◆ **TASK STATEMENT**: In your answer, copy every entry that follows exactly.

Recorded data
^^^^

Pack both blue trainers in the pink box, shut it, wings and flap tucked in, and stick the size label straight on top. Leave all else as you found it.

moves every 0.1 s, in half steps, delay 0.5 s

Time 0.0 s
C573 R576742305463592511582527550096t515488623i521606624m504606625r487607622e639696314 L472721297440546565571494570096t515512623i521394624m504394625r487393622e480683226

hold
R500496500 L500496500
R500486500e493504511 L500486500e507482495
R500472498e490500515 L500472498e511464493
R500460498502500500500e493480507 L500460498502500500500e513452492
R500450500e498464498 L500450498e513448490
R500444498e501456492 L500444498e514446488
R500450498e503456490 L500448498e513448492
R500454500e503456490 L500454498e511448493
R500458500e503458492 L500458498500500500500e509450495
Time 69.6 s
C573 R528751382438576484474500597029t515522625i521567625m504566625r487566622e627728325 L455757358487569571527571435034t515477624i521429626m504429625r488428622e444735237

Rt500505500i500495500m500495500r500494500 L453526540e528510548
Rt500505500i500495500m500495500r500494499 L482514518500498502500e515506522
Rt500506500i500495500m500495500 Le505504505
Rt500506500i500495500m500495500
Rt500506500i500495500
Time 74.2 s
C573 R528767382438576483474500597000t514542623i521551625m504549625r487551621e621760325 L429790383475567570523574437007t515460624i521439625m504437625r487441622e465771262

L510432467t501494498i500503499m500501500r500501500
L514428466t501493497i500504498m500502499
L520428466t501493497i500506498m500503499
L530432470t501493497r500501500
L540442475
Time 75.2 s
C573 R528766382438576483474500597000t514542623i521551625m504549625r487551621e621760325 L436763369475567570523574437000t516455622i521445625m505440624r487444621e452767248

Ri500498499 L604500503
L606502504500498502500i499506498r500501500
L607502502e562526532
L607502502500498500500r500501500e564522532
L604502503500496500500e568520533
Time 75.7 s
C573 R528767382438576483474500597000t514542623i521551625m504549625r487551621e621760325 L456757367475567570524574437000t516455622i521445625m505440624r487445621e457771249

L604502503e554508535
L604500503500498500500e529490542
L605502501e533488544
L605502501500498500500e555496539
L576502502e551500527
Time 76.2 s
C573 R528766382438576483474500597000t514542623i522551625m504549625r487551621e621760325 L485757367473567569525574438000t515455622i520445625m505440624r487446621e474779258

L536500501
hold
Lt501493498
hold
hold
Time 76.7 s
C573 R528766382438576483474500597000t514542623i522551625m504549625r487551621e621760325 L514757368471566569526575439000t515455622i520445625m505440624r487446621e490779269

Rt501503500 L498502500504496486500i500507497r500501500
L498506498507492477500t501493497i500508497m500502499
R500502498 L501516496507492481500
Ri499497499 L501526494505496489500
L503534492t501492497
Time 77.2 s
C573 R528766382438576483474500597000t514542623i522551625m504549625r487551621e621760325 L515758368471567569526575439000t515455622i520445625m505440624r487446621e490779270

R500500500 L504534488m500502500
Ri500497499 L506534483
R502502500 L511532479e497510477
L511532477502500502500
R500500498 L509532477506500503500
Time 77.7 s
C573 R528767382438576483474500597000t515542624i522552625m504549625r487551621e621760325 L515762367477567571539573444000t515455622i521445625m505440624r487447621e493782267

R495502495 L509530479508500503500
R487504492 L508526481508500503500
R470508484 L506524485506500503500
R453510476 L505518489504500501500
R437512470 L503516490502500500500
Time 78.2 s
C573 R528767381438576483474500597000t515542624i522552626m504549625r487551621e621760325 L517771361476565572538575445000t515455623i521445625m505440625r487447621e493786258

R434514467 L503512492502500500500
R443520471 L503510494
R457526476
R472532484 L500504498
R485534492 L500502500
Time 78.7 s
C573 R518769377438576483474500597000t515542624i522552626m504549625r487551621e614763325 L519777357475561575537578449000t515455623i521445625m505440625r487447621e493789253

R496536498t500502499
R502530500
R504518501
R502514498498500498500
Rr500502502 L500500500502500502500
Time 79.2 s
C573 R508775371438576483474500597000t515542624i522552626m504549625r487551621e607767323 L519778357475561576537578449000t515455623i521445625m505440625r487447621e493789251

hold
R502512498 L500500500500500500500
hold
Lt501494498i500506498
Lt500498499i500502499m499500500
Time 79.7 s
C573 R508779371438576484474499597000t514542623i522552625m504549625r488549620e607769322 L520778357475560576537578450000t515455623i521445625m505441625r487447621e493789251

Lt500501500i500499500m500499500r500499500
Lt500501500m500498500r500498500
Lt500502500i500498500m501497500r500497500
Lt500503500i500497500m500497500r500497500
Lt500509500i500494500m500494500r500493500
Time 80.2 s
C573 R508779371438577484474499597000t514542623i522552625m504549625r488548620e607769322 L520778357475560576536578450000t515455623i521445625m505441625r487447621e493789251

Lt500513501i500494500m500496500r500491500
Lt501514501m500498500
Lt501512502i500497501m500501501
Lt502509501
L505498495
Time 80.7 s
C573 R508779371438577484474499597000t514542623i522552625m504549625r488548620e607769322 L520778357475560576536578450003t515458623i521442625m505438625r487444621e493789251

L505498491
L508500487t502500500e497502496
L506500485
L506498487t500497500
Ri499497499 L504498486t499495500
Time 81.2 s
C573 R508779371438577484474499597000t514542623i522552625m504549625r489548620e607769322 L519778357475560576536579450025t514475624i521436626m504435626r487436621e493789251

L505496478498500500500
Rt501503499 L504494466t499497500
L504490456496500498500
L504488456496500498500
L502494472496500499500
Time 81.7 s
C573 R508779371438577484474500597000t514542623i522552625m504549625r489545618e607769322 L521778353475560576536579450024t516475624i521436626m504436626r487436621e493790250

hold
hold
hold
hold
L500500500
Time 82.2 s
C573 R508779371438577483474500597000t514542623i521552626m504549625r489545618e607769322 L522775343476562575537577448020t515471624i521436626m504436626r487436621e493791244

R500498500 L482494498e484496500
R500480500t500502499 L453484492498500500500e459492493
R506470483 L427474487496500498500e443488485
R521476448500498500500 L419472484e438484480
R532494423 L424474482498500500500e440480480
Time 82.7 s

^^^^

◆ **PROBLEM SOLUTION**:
Pack both blue trainers in the pink box, shut it, wings and flap tucked in, and stick the size label straight on top. Leave all else as you found it.

moves every 0.1 s, in half steps, delay 0.5 s

Time 0.0 s
C573 R576742305463592511582527550096t515488623i521606624m504606625r487607622e639696314 L472721297440546565571494570096t515512623i521394624m504394625r487393622e480683226

hold
R500496500 L500496500
R500486500e493504511 L500486500e507482495
R500472498e490500515 L500472498e511464493
R500460498502500500500e493480507 L500460498502500500500e513452492
R500450500e498464498 L500450498e513448490
R500444498e501456492 L500444498e514446488
R500450498e503456490 L500448498e513448492
R500454500e503456490 L500454498e511448493
R500458500e503458492 L500458498500500500500e509450495
Time 69.6 s
C573 R528751382438576484474500597029t515522625i521567625m504566625r487566622e627728325 L455757358487569571527571435034t515477624i521429626m504429625r488428622e444735237

Rt500505500i500495500m500495500r500494500 L453526540e528510548
Rt500505500i500495500m500495500r500494499 L482514518500498502500e515506522
Rt500506500i500495500m500495500 Le505504505
Rt500506500i500495500m500495500
Rt500506500i500495500
Time 74.2 s
C573 R528767382438576483474500597000t514542623i521551625m504549625r487551621e621760325 L429790383475567570523574437007t515460624i521439625m504437625r487441622e465771262

L510432467t501494498i500503499m500501500r500501500
L514428466t501493497i500504498m500502499
L520428466t501493497i500506498m500503499
L530432470t501493497r500501500
L540442475
Time 75.2 s
C573 R528766382438576483474500597000t514542623i521551625m504549625r487551621e621760325 L436763369475567570523574437000t516455622i521445625m505440624r487444621e452767248

Ri500498499 L604500503
L606502504500498502500i499506498r500501500
L607502502e562526532
L607502502500498500500r500501500e564522532
L604502503500496500500e568520533
Time 75.7 s
C573 R528767382438576483474500597000t514542623i521551625m504549625r487551621e621760325 L456757367475567570524574437000t516455622i521445625m505440624r487445621e457771249

L604502503e554508535
L604500503500498500500e529490542
L605502501e533488544
L605502501500498500500e555496539
L576502502e551500527
Time 76.2 s
C573 R528766382438576483474500597000t514542623i522551625m504549625r487551621e621760325 L485757367473567569525574438000t515455622i520445625m505440624r487446621e474779258

L536500501
hold
Lt501493498
hold
hold
Time 76.7 s
C573 R528766382438576483474500597000t514542623i522551625m504549625r487551621e621760325 L514757368471566569526575439000t515455622i520445625m505440624r487446621e490779269

Rt501503500 L498502500504496486500i500507497r500501500
L498506498507492477500t501493497i500508497m500502499
R500502498 L501516496507492481500
Ri499497499 L501526494505496489500
L503534492t501492497
Time 77.2 s
C573 R528766382438576483474500597000t514542623i522551625m504549625r487551621e621760325 L515758368471567569526575439000t515455622i520445625m505440624r487446621e490779270

R500500500 L504534488m500502500
Ri500497499 L506534483
R502502500 L511532479e497510477
L511532477502500502500
R500500498 L509532477506500503500
Time 77.7 s
C573 R528767382438576483474500597000t515542624i522552625m504549625r487551621e621760325 L515762367477567571539573444000t515455622i521445625m505440624r487447621e493782267

R495502495 L509530479508500503500
R487504492 L508526481508500503500
R470508484 L506524485506500503500
R453510476 L505518489504500501500
R437512470 L503516490502500500500
Time 78.2 s
C573 R528767381438576483474500597000t515542624i522552626m504549625r487551621e621760325 L517771361476565572538575445000t515455623i521445625m505440625r487447621e493786258

R434514467 L503512492502500500500
R443520471 L503510494
R457526476
R472532484 L500504498
R485534492 L500502500
Time 78.7 s
C573 R518769377438576483474500597000t515542624i522552626m504549625r487551621e614763325 L519777357475561575537578449000t515455623i521445625m505440625r487447621e493789253

R496536498t500502499
R502530500
R504518501
R502514498498500498500
Rr500502502 L500500500502500502500
Time 79.2 s
C573 R508775371438576483474500597000t515542624i522552626m504549625r487551621e607767323 L519778357475561576537578449000t515455623i521445625m505440625r487447621e493789251

hold
R502512498 L500500500500500500500
hold
Lt501494498i500506498
Lt500498499i500502499m499500500
Time 79.7 s
C573 R508779371438576484474499597000t514542623i522552625m504549625r488549620e607769322 L520778357475560576537578450000t515455623i521445625m505441625r487447621e493789251

Lt500501500i500499500m500499500r500499500
Lt500501500m500498500r500498500
Lt500502500i500498500m501497500r500497500
Lt500503500i500497500m500497500r500497500
Lt500509500i500494500m500494500r500493500
Time 80.2 s
C573 R508779371438577484474499597000t514542623i522552625m504549625r488548620e607769322 L520778357475560576536578450000t515455623i521445625m505441625r487447621e493789251

Lt500513501i500494500m500496500r500491500
Lt501514501m500498500
Lt501512502i500497501m500501501
Lt502509501
L505498495
Time 80.7 s
C573 R508779371438577484474499597000t514542623i522552625m504549625r488548620e607769322 L520778357475560576536578450003t515458623i521442625m505438625r487444621e493789251

L505498491
L508500487t502500500e497502496
L506500485
L506498487t500497500
Ri499497499 L504498486t499495500
Time 81.2 s
C573 R508779371438577484474499597000t514542623i522552625m504549625r489548620e607769322 L519778357475560576536579450025t514475624i521436626m504435626r487436621e493789251

L505496478498500500500
Rt501503499 L504494466t499497500
L504490456496500498500
L504488456496500498500
L502494472496500499500
Time 81.7 s
C573 R508779371438577484474500597000t514542623i522552625m504549625r489545618e607769322 L521778353475560576536579450024t516475624i521436626m504436626r487436621e493790250

hold
hold
hold
hold
L500500500
Time 82.2 s
C573 R508779371438577483474500597000t514542623i521552626m504549625r489545618e607769322 L522775343476562575537577448020t515471624i521436626m504436626r487436621e493791244

R500498500 L482494498e484496500
R500480500t500502499 L453484492498500500500e459492493
R506470483 L427474487496500498500e443488485
R521476448500498500500 L419472484e438484480
R532494423 L424474482498500500500e440480480
Time 82.7 s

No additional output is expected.